Em tempos de me bajular, lavo minha alma de todas as retrancas que o mundo me deu e que a vida me dá. Envelheço de repente, ou nem percebo que velha estou a ficar. Já não permito mais em mim sair algo pela boca dito sem a cuja intenção. Há intenção. Há honestidade. Há o dito. E digo, assim sem as famosas papas na língua, porque a idade e talvez, a experiência me permitem fazê-lo. Estou a me lavar os pés, não dos apóstolos todos, porque esses foram lavados pelo Cristo Redentor e de nada adiantou aos homens tamanha fé. Não tenho tanta fé assim. Tenho apenas esperanças. E tenho sentido que é preciso lavar os pés e as almas minhas, porque sou boa pessoa. Na minha intenção há bondade e há tanto bocado de maldade e irritação quando julgo a injustiça e vejo na minha mão a possibilidade de julgo. Que a vida me permita sempre a lucidez de que necessito para continuar a enxergar em mim, o que de mim é o melhor.
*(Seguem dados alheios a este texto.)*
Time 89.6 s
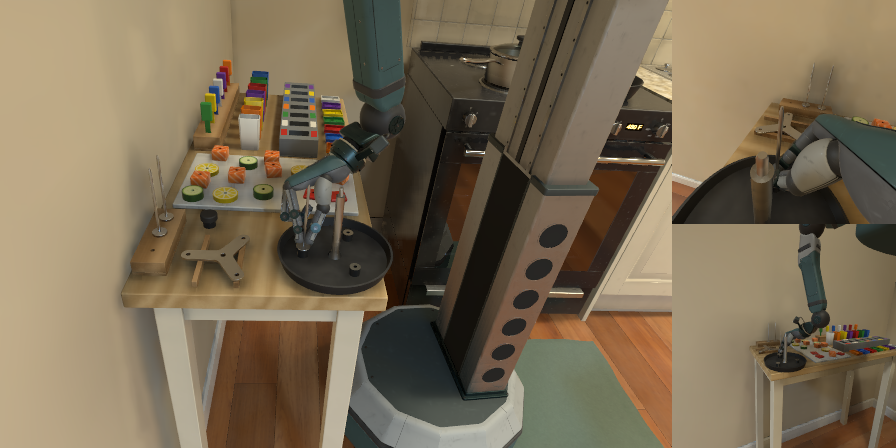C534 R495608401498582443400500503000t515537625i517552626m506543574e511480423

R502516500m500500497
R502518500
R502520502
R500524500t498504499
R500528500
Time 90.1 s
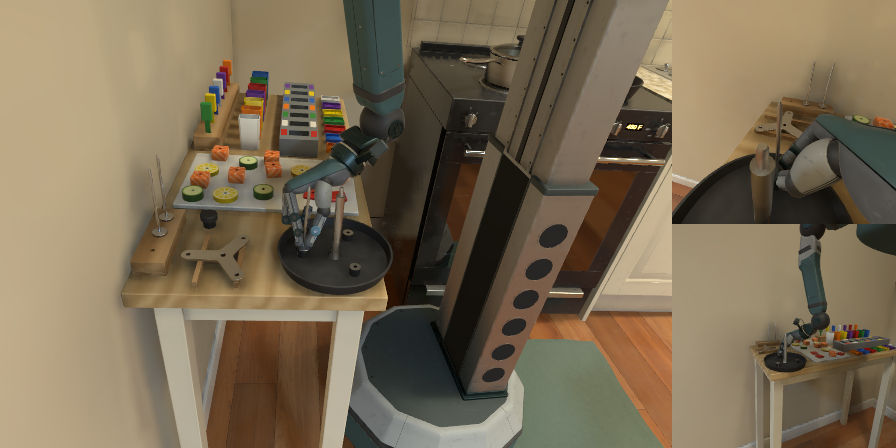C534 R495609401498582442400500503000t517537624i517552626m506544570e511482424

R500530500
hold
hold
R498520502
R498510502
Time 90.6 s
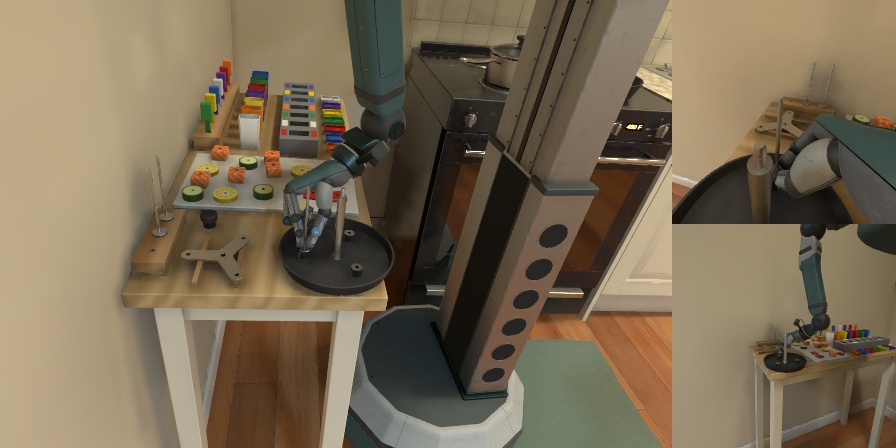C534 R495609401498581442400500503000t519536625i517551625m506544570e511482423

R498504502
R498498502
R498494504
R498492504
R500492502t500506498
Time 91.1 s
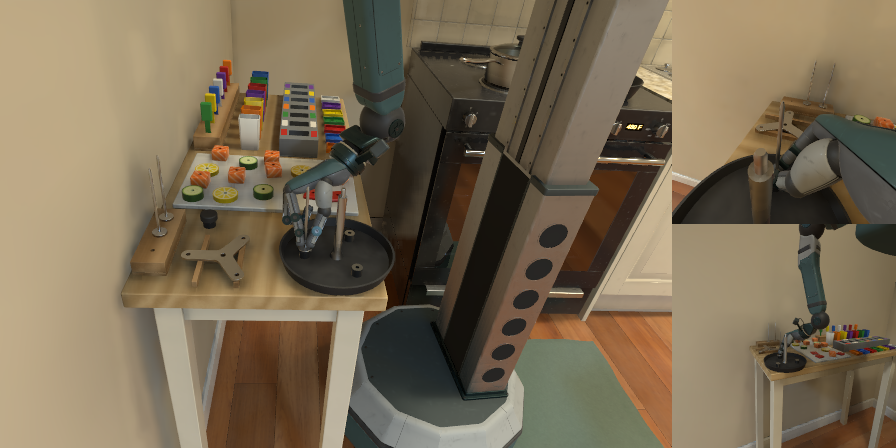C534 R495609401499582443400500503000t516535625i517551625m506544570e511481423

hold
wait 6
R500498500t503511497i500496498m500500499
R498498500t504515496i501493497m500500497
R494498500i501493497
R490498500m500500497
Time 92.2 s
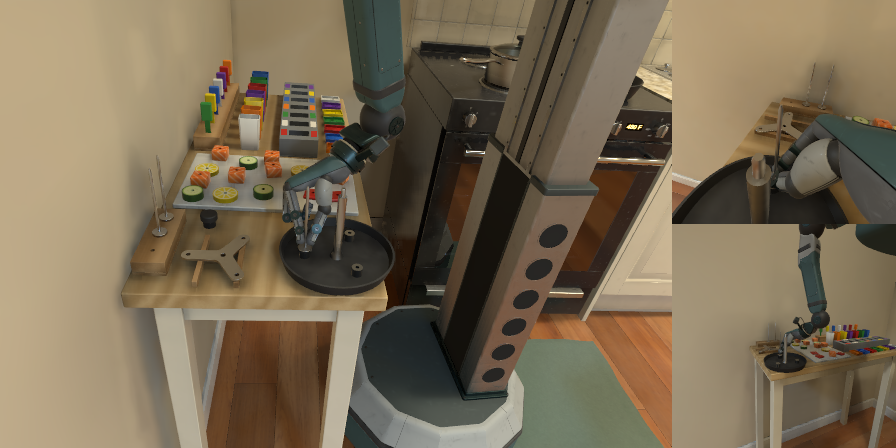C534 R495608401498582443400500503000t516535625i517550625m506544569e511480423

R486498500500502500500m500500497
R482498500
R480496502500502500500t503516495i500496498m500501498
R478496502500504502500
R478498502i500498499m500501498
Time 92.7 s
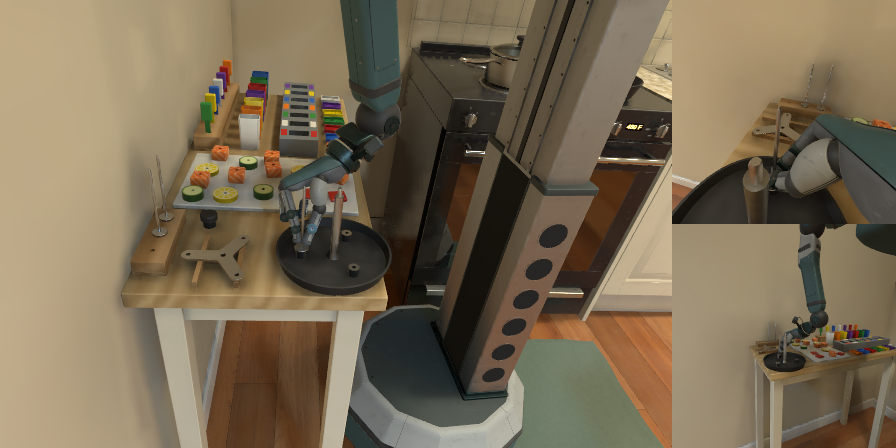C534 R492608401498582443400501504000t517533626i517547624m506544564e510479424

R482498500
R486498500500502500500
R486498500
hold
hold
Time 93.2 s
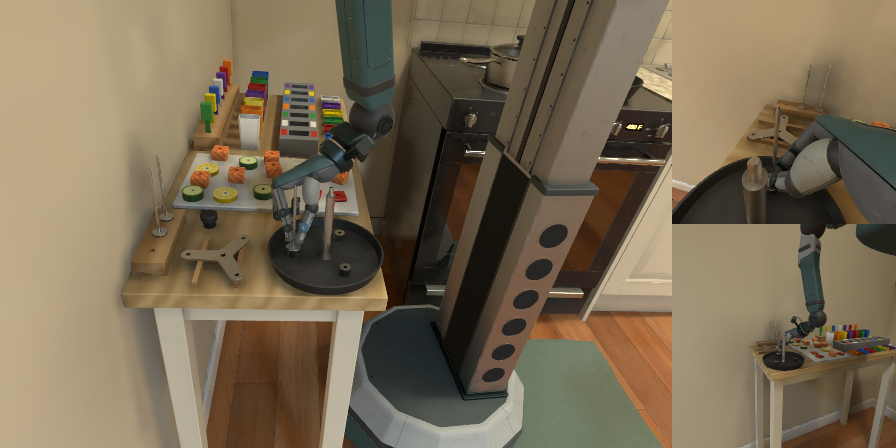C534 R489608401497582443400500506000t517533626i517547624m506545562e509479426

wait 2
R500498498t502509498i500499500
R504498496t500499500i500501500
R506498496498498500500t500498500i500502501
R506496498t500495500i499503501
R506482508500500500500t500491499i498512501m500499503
sexta-feira, 5 de fevereiro de 2016

quinta-feira, 4 de fevereiro de 2016

NADA A DECLAMAR

se não o final do conto
o fim da trégua
o longo afastamento
sem perdão
sem razão de ser
o gozo sem prazer
o amor sem beijo
ao longe, ao longe
o pigarro da tosse
sem o cigarro
o poema sem verso
sem rima, sem nada
a quadra sem graça
o poeta sem vigor
a linha final depois do travessão
que fala, que fala
nada
nada a declamar
se não o ocaso a brilhar
a vírgula singular
a flor que não abriu
o pensamento que não fluiu
a metáfora ruim
sem calma, sem palma
nada a declamar
nada
sem decorar a minha
alma

quarta-feira, 27 de janeiro de 2016

terça-feira, 26 de janeiro de 2016

CALENDÁRIO

Não é que queira que o tempo passe tão depressa e que as folhas caiam uma a uma, contando os meus dias, os nossos dias, os dias que deixamos de nos ver, os dias que eles deixaram de se falar, também as horas que ficaram de se ver e não se viram, os dias todos nublados que me deixaram dormir e a vocês também, e claro os dias de sol que bateram na minha cara e na sua e naquela cara que não queria sol. Não é que eu, você e eles queiram que os dias passem rápido, porque os dias das crianças demoram muito a chegar e se eu soubesse que os dias eram ligeiros em acontecer eu teria esperado com mais parcimônia e paciência e teria me entregue ao tempo. Não sei mais se quero o tempo passando nas minhas fuças, nas suas e nas daqueles que precisam que ele passe por algum motivo, ou porque querem esquecer da morte, ou porque suas tristezas custam a dobrar o pensamento e alojarem-se no esquecimento, ou porque querem que chegue logo o dia de nascer e casar. Não é que eu queira que esse tempo volte a andar amiúde. Não. Só queria que ele me acompanhasse os passos.

quinta-feira, 7 de janeiro de 2016

VENTO

E não é que ventou em mim
de um jeito que há
muito não sentia
vento com propriedade e corpo
ventania ia e balançava
minha alma
que toda em calmaria, apenas
o sentia

E não é que ventou em mim
de modo que há tanto
não já queria e bem
sabia que era possível ventar
ventaneira eira e carregava
minha saudade
que tinha cheiro, apenas
da infância

É que ventou em mim
ventanas abertas
assim 
sim
leve e
só.

sábado, 2 de janeiro de 2016

Novo ano

essa sensação de otimismo
que valsa no ar
é tão comum e tão
esquisita
de tudo que se promete
ficam as ondas puladas e as velas acendidas
e o cheiro da arrebentação
que carrega o frescor
do otimismo
tão latente
agora
perene

REGISTRO GERAL

Uma foto um número outro número uma mãe sem pai não declarado assinado com dedo de tinta. Agora é cidadão para valer!